In Kang’s photographs, it is the “dross in gold” one would seldom see in movies and dramas that takes the center stage. Soaring apartment buildings are visible in the far background of the TV drama Age of Outsiders, and people dressed in current fashions along with cars appear in a scene supposedly set in Japanese colonial period. Even worse, one of the photographs zooms in on the backside of the façade of a mock Dongdaemun and a pile of trash thrown in front of it.

Kang even leaves the seams and traces of the suturing of these pictures. These anachronistic indexes dispel the usual effects of black-and-white photographs—taste for things past, symptoms of art photography, and evocation of nostalgia. In such ways, Kang’s photographs of drama sets distort the future tense of digital photography, which seems to exponentially self-replicate, and the past tense of slowly discoloring black-and-white photography.

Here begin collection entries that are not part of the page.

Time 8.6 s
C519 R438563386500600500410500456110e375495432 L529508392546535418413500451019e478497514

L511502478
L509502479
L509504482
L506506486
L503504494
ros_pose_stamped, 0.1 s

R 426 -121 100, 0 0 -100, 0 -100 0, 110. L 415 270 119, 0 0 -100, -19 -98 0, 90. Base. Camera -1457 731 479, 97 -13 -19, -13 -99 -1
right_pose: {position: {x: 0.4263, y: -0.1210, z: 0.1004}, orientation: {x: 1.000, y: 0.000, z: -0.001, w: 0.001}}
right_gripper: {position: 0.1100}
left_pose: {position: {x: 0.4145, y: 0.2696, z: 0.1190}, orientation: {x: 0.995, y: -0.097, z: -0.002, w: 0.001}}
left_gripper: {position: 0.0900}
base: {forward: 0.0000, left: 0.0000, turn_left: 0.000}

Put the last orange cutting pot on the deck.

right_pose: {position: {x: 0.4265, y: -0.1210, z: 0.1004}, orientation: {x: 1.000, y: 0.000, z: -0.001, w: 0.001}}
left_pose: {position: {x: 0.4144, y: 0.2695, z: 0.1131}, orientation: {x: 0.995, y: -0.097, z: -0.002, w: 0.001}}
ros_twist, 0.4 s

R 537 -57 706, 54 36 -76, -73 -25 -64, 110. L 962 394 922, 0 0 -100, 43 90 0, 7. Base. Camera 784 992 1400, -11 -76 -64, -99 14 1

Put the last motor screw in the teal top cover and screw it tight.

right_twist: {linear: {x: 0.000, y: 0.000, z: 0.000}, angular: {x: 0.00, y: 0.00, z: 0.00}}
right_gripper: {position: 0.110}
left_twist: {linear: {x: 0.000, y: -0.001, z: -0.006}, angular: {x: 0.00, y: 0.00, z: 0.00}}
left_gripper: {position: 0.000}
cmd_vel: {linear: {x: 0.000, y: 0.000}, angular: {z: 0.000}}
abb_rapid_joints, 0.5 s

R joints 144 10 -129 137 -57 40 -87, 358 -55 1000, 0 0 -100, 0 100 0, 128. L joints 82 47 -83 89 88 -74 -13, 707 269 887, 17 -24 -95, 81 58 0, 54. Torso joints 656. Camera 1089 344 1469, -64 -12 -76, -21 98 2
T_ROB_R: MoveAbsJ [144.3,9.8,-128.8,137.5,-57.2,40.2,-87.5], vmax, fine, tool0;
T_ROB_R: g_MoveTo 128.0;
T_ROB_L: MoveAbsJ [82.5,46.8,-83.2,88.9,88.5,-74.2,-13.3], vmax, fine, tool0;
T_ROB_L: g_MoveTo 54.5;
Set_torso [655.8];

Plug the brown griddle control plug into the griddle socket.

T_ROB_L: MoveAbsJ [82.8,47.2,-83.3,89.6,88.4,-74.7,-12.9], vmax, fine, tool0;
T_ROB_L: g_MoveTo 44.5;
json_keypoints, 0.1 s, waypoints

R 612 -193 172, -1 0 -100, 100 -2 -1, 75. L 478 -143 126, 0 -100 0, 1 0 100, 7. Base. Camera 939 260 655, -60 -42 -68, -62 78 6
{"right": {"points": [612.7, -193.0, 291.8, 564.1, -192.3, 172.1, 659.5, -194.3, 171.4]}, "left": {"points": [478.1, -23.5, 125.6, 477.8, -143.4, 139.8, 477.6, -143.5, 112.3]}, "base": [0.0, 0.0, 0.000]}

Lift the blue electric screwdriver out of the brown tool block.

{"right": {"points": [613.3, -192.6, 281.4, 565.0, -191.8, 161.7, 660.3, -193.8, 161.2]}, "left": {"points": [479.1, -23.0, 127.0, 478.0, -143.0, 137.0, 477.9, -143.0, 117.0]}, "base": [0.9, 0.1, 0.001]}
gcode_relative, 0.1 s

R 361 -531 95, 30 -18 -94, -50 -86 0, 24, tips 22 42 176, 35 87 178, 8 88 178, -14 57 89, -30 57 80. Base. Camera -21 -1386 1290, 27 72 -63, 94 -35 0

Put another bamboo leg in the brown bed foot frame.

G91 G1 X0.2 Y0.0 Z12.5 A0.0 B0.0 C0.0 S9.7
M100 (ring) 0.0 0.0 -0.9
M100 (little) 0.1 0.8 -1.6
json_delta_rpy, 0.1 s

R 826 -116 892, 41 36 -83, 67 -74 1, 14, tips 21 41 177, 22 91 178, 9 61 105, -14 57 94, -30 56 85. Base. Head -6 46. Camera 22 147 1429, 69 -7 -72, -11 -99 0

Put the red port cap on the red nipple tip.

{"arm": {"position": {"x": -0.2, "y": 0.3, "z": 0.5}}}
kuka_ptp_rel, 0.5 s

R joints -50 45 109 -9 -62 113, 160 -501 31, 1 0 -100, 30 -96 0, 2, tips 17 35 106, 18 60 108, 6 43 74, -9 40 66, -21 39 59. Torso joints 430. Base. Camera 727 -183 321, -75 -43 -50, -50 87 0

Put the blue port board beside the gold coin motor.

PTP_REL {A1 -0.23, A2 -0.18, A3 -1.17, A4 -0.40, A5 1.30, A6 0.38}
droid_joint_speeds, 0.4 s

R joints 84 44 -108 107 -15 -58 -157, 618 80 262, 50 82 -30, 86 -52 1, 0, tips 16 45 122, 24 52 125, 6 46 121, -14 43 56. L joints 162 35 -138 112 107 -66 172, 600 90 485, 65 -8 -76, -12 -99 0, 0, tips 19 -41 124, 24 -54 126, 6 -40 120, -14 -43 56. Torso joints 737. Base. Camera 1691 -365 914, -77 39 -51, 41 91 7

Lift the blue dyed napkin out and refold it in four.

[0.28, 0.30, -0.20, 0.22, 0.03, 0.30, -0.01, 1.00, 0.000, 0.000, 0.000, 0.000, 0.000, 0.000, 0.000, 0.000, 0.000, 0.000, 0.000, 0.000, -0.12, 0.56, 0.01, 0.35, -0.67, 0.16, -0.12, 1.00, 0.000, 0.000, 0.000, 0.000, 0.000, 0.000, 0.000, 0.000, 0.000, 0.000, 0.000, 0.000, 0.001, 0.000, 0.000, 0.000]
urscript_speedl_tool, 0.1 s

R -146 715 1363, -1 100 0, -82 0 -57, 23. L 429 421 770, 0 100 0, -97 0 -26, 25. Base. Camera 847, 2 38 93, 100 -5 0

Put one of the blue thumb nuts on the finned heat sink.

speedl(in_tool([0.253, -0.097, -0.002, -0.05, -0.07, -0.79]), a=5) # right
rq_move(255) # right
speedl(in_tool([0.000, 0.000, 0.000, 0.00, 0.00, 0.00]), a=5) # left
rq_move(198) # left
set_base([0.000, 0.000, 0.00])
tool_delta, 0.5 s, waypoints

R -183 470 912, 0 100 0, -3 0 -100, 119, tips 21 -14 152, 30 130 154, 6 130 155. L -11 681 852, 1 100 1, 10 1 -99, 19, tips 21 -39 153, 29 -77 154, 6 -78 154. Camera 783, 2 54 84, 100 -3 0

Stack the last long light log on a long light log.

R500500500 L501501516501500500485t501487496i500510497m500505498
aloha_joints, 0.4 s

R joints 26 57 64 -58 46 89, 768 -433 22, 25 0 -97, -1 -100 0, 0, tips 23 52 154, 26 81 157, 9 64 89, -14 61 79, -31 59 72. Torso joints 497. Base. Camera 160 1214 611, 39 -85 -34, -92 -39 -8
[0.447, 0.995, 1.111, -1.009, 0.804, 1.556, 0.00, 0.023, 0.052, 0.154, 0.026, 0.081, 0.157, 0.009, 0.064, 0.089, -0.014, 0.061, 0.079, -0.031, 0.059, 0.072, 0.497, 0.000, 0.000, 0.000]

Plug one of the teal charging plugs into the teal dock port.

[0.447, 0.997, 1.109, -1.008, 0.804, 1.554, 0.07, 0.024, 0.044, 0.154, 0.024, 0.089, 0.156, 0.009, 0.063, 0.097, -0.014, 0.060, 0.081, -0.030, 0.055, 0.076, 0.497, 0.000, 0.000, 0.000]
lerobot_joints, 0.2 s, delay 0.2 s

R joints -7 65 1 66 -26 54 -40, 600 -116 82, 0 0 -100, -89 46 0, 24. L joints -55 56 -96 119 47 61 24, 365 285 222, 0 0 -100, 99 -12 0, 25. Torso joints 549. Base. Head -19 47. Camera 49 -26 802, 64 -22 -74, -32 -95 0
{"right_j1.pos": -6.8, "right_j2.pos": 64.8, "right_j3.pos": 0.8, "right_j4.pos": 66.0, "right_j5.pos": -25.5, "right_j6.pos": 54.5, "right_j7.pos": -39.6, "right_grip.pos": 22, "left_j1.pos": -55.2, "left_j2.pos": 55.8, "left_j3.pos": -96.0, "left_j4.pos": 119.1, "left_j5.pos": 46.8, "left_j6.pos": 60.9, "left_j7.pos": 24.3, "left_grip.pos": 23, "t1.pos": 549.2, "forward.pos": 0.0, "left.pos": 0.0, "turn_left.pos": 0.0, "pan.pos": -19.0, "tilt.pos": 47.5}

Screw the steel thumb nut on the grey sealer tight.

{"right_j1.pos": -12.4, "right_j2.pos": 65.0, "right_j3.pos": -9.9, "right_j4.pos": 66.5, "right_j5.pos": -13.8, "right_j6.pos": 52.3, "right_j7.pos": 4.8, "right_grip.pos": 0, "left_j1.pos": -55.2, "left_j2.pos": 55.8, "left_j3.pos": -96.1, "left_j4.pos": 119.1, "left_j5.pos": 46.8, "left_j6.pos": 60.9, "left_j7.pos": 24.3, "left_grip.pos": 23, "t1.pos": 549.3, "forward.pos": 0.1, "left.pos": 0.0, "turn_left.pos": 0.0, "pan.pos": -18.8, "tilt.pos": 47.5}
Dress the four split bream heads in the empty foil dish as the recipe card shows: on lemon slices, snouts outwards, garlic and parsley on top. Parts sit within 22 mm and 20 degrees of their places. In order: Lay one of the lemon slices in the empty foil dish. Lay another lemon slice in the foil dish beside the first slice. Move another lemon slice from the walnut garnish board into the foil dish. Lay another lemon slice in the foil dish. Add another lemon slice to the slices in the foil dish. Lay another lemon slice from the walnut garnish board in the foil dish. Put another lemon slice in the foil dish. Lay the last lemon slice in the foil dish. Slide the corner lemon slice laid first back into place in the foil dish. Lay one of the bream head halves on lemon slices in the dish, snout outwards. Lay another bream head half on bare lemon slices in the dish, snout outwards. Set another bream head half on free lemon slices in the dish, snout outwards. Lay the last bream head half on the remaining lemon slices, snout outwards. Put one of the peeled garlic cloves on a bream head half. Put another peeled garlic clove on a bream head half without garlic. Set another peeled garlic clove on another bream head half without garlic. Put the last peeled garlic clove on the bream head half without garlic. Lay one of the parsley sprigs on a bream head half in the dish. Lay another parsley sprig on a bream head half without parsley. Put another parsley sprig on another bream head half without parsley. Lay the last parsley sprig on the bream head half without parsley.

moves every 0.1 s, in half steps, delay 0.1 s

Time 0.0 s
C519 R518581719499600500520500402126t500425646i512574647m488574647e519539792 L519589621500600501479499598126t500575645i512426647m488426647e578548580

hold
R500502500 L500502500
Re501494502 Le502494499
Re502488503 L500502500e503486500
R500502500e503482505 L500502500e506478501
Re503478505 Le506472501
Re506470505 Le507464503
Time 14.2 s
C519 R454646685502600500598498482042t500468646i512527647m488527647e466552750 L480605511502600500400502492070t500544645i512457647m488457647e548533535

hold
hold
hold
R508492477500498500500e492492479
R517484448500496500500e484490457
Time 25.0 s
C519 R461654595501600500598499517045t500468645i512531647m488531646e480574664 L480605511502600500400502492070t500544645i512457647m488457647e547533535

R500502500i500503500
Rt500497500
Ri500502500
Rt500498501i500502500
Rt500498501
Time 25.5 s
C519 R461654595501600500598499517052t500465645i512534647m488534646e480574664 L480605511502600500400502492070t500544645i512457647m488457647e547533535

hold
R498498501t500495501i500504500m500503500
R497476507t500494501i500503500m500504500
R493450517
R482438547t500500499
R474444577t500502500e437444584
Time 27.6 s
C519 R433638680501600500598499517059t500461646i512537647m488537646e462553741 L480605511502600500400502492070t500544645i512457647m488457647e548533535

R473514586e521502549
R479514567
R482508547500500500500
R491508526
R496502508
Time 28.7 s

All of Kang’s landscape photographs are captured by the artist busy on his feet on a variety of contemporary sites from nearby towns to distant tourist spots. As if a documentary photographer, he deals with the “existence” of contemporary sites and specific incidents or people. Paradoxically, however, these landscapes all appear as if they have been just excavated after having been submerged under water for a long time. One sees deserted, desolate streets, garbage stuck here and there like waterweeds and mosses, collapsed buildings, and mere traces of urban structures, and the survivors roaming these scenes of devastation seem like mummies that are just awakened. In the submerged landscapes, Ohsoi-ri and Apgujong become sites for pillaging, and Sehando and Gosagwansudo turn into plunders.

Through its era of development in Korea, the monstrous forces of the desire for super-modernity, imagination of civil engineering, and economic fascism have razed or sunk peopled towns and storied villages. As if nothing had happened, then, high-rise buildings and massive apartment complexes are built up, or highways and dams are laid down. In recent years, the former sets of popular TV dramas and movies have become tourist spots, bringing considerable profits to local governments.

In a similar way, those places that have been sunk in sacrifices may one day emerge like ghosts and start attracting people to them. Finally, our dreams and unconscious have turned into currencies—no paper money but those that circulate invisibly via the magnetic strip of the credit card and the bytes of the Internet banking. Are all these waking dreams, or precognitive dreams, or deja-vus? That’s what Kang Hong-Goo’s photograph keeps asking us.